Pain Medication Delays Expected After DEA Enforcement Shift

Abstract

APA and other organizations concerned about the care of institutionalized, chronically ill patients fear that a move to enforce a previously unenforced DEA policy could cause patients to endure unnecessary pain or psychotic episodes.
APA and a congressional ally are urging the Obama administration to require the Drug Enforcement Administration (DEA) to adjust a new initiative that is negatively impacting the care of patients in long-term-care facilities.
The problems stem from a 2010 DEA initiative to enforce a requirement of the Controlled Substances Act that physicians treating patients in nursing homes, hospices, and other long-term-care settings provide a written prescription directly to a pharmacist when ordering controlled substances.
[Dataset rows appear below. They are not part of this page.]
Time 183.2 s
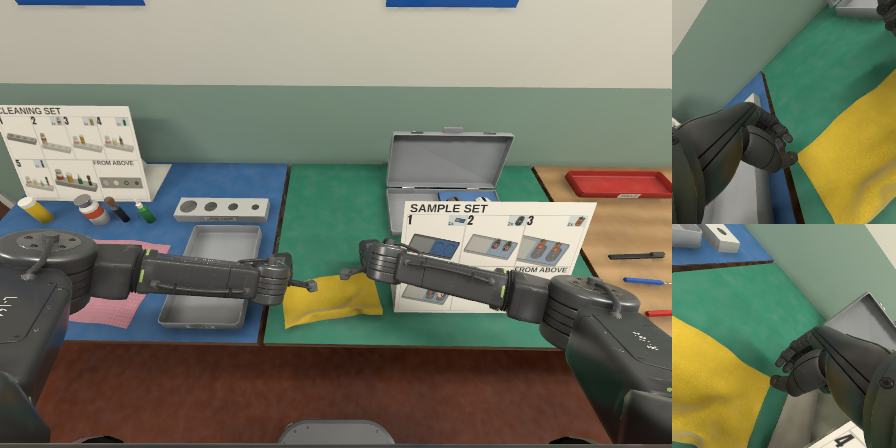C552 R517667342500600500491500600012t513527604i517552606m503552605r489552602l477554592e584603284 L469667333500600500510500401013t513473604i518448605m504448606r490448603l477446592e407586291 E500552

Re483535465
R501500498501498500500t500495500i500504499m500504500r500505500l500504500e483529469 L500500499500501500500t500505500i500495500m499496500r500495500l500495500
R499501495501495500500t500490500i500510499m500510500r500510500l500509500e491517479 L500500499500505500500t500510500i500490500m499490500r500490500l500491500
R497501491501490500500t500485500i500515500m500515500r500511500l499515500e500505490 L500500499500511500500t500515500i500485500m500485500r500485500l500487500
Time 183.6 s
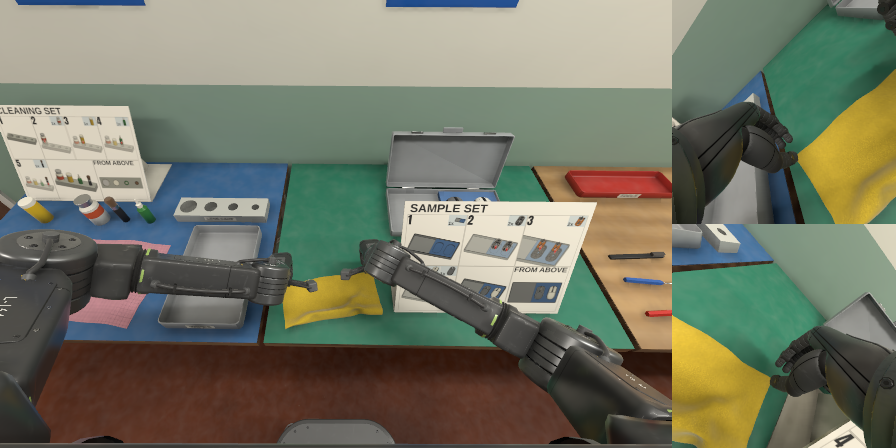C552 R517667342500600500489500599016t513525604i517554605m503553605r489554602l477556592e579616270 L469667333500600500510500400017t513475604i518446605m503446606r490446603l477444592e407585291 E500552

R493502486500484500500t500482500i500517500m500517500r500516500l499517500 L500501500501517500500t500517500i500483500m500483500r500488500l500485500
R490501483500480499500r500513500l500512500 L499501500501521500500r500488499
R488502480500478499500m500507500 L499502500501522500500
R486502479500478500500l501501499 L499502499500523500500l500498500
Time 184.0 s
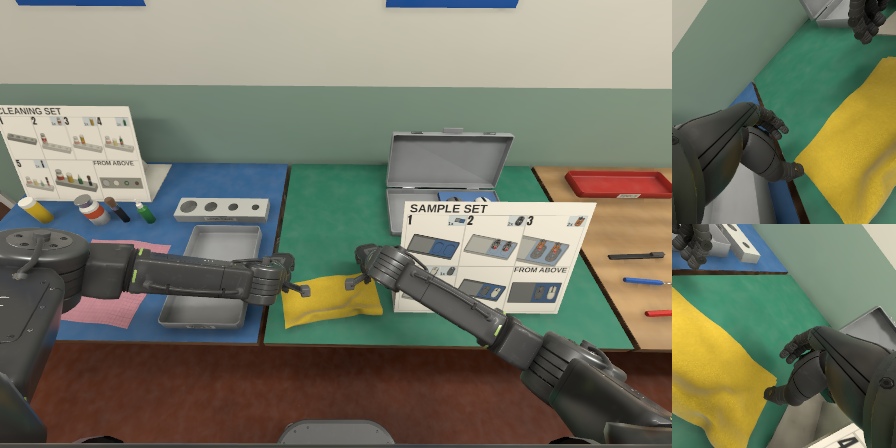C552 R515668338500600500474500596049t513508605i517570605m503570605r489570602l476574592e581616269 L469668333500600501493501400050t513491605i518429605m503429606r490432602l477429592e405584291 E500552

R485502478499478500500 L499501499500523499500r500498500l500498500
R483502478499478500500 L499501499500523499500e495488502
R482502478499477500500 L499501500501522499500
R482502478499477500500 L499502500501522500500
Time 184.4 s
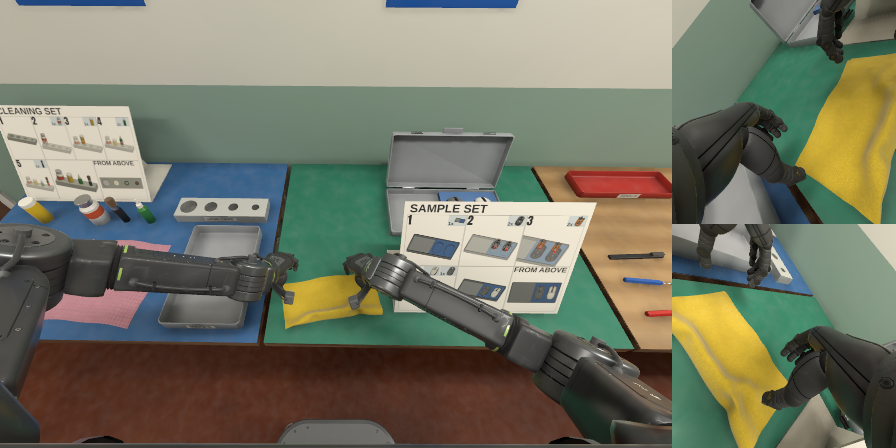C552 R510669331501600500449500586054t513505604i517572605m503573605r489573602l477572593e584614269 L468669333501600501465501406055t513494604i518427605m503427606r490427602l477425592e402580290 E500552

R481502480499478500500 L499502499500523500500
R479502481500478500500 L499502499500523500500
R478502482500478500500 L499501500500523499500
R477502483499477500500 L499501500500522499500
The prescription requirement, which was previously unenforced, bars the earlier practice of many clinicians of verbally authorizing long-term-care facility staff members to administer needed medications and then faxing a written prescription to the pharmacy within 24 hours.
Enforcing a ban on temporary verbal authorizations has resulted in many patients' experiencing acute pain or psychotic episodes outside of pharmacies' operating hours and going without needed care, according to APA and others concerned with the treatment of chronically ill patients.
“This [enforcement initiative] is both frustrating to our members and a barrier to prompt, appropriate, and medically needed care,” wrote James H. Scully Jr., M.D., medical director of APA, in a letter to Sen. Herb Kohl (D-Wis.), who in turn raised APA's concerns with the Obama administration.
An additional problem caused by the enforcement initiative is that it may open clinicians to legal liabilities under laws requiring physicians to provide prompt care for patients in distress, according to Cheryl Phillips, M.D., president of the American Geriatrics Society.
“The fact is that physicians are very aware of the liability risks that accompany poor pain control,” said Phillips during congressional testimony on the issue in March 2010. “When they realize that there are such significant challenges to adequately manage pain in the nursing home, the easiest option for physicians is to merely opt out of nursing home practice.”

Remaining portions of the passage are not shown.